Russian musician (born 1955)

Vladimir Borisovich Kuzmin (Влади́мир Борисович Кузьмин; born 31 May 1955) is a Russian rock singer, guitarist, and songwriter.

== Biography ==
Kuzmin is the son of Boris Kuzmin, a naval officer, and Natalya Kuzmina, a Russian language and literature teacher. When he was young boy, Kuzmin played violin in musical school. He wrote his first song when he was six years old. He learned to play guitar on his own. He organized his first band, Aelita, in the 6th grade. Two years later, on school evenings, he performed songs of The Beatles, The Rolling Stones, Creedence Clearwater Revival, Jimi Hendrix and Led Zeppelin along with his own material.

==Career==
Then Kuzmin earned a degree in a musical college, became a lead guitarist of professional VIA bands Nadejda (1977 - 1978) and Samotsvety (1978 - 1979).

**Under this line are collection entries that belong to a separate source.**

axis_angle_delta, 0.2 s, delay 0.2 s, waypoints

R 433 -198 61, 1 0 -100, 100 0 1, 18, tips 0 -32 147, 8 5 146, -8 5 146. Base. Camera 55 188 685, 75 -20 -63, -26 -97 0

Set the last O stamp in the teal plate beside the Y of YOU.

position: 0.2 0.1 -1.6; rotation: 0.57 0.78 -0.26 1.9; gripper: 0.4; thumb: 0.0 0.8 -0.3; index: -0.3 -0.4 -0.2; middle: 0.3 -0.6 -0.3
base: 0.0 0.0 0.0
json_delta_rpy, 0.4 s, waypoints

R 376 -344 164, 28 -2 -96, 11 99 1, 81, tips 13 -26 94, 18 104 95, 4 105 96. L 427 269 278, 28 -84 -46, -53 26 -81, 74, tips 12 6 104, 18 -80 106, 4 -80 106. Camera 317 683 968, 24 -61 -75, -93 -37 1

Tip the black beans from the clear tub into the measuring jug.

Producer of Samotsvety Yuri Malikov remembered that Kuzmin arranged some songs. But, in 1979, together with vocalist and guitarist of Vesiolie Rebiata Alexander Barykin, Kuzmin organized rock band Carnaval.

In 1981 Carnaval have released an EP on main Soviet firm of musical records Melodiya and debut album The Superman. In Carnaval, Kuzmin has proved himself as a rock guitarist and also as a composer, arranger, and vocalist.

He played on keyboards, violin and flute too.

In 1982 Kuzmin organized new band called Dinamik. He remained a friend of Alexander Barykin.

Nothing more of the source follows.